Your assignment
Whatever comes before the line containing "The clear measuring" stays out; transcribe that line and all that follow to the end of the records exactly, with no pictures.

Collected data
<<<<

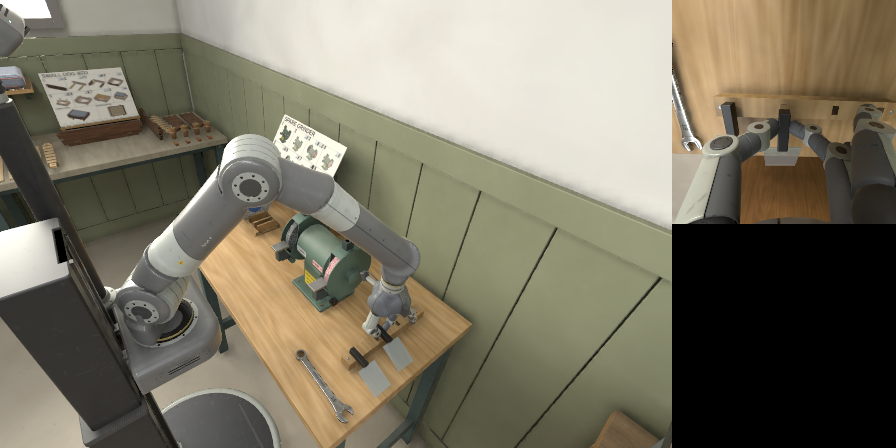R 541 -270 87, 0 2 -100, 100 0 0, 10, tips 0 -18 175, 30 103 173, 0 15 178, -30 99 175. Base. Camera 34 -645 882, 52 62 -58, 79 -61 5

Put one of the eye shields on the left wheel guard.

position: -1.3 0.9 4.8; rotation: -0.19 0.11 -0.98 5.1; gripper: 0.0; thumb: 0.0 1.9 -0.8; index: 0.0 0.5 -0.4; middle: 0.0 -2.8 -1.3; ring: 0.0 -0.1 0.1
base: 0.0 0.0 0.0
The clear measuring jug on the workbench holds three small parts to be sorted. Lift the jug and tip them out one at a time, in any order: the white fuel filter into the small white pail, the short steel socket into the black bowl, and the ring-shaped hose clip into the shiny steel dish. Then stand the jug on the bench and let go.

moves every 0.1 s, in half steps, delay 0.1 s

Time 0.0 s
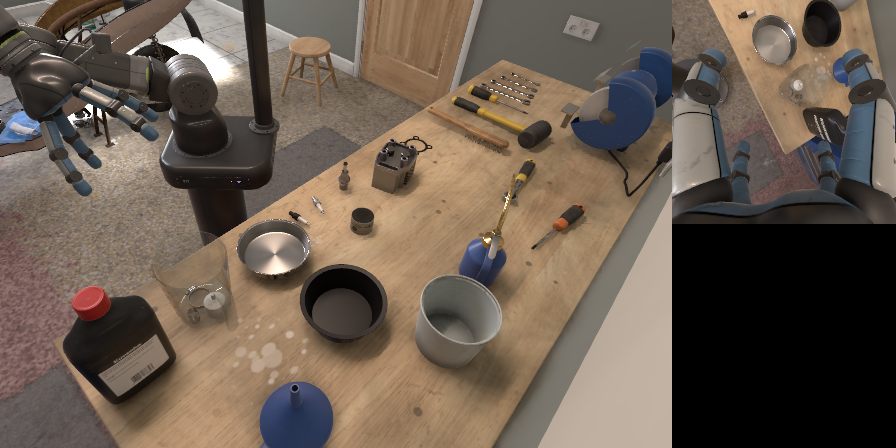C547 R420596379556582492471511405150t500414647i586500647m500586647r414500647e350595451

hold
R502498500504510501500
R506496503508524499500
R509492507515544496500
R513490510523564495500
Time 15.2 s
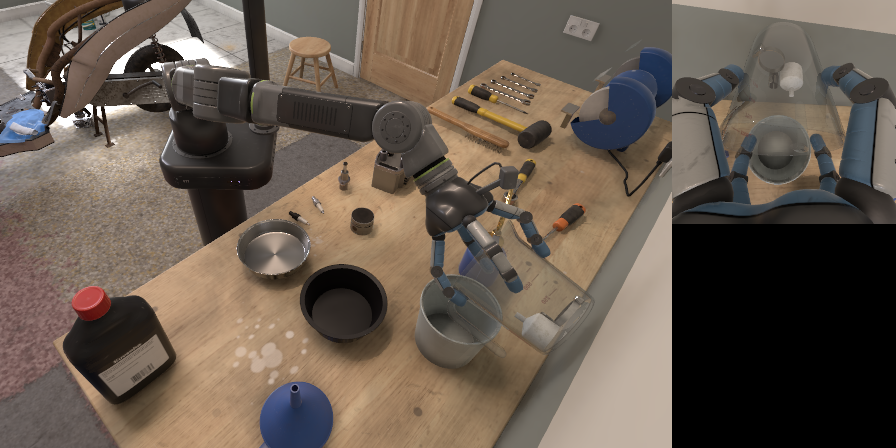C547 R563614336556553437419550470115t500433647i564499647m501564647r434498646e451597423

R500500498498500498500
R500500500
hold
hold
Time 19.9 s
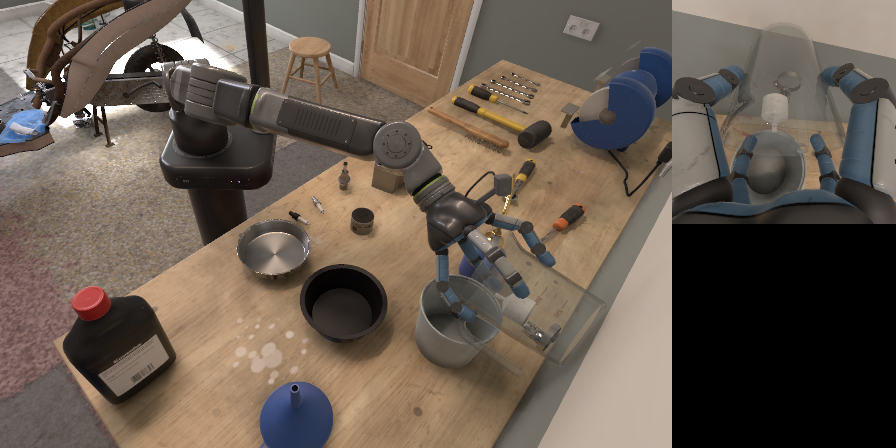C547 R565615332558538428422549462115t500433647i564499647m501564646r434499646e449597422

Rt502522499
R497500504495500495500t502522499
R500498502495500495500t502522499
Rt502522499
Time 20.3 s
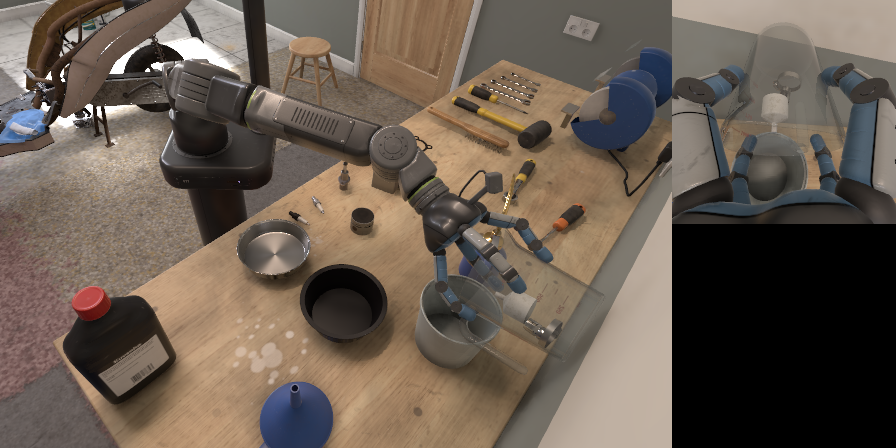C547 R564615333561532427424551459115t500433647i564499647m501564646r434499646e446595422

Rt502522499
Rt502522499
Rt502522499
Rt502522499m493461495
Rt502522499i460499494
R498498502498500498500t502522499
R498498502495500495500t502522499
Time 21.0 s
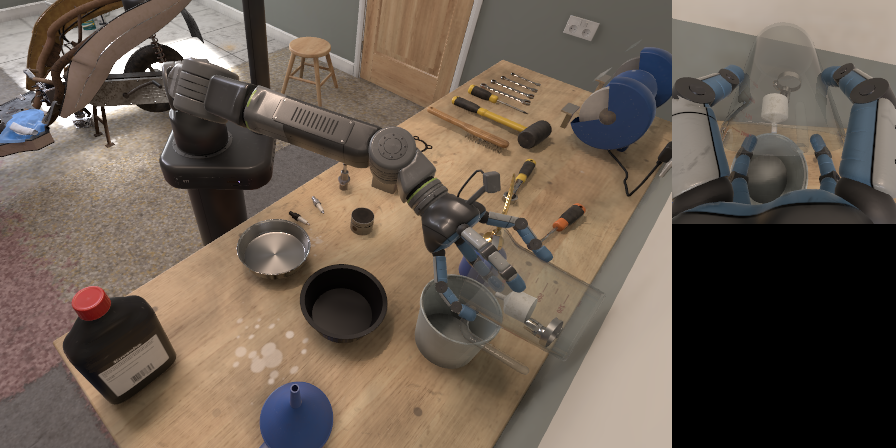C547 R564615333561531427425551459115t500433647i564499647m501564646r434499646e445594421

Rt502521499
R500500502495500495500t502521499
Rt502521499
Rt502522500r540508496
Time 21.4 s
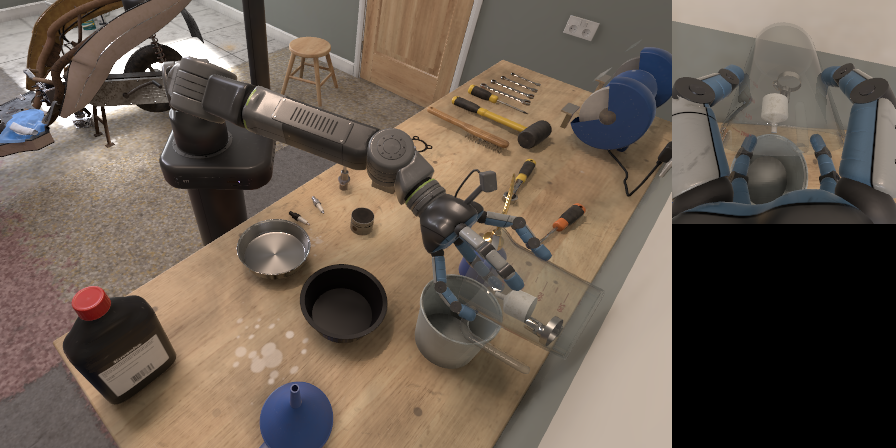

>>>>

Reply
The clear measuring jug on the workbench holds three small parts to be sorted. Lift the jug and tip them out one at a time, in any order: the white fuel filter into the small white pail, the short steel socket into the black bowl, and the ring-shaped hose clip into the shiny steel dish. Then stand the jug on the bench and let go.

moves every 0.1 s, in half steps, delay 0.1 s

Time 0.0 s
C547 R420596379556582492471511405150t500414647i586500647m500586647r414500647e350595451

hold
R502498500504510501500
R506496503508524499500
R509492507515544496500
R513490510523564495500
Time 15.2 s
C547 R563614336556553437419550470115t500433647i564499647m501564647r434498646e451597423

R500500498498500498500
R500500500
hold
hold
Time 19.9 s
C547 R565615332558538428422549462115t500433647i564499647m501564646r434499646e449597422

Rt502522499
R497500504495500495500t502522499
R500498502495500495500t502522499
Rt502522499
Time 20.3 s
C547 R564615333561532427424551459115t500433647i564499647m501564646r434499646e446595422

Rt502522499
Rt502522499
Rt502522499
Rt502522499m493461495
Rt502522499i460499494
R498498502498500498500t502522499
R498498502495500495500t502522499
Time 21.0 s
C547 R564615333561531427425551459115t500433647i564499647m501564646r434499646e445594421

Rt502521499
R500500502495500495500t502521499
Rt502521499
Rt502522500r540508496
Time 21.4 s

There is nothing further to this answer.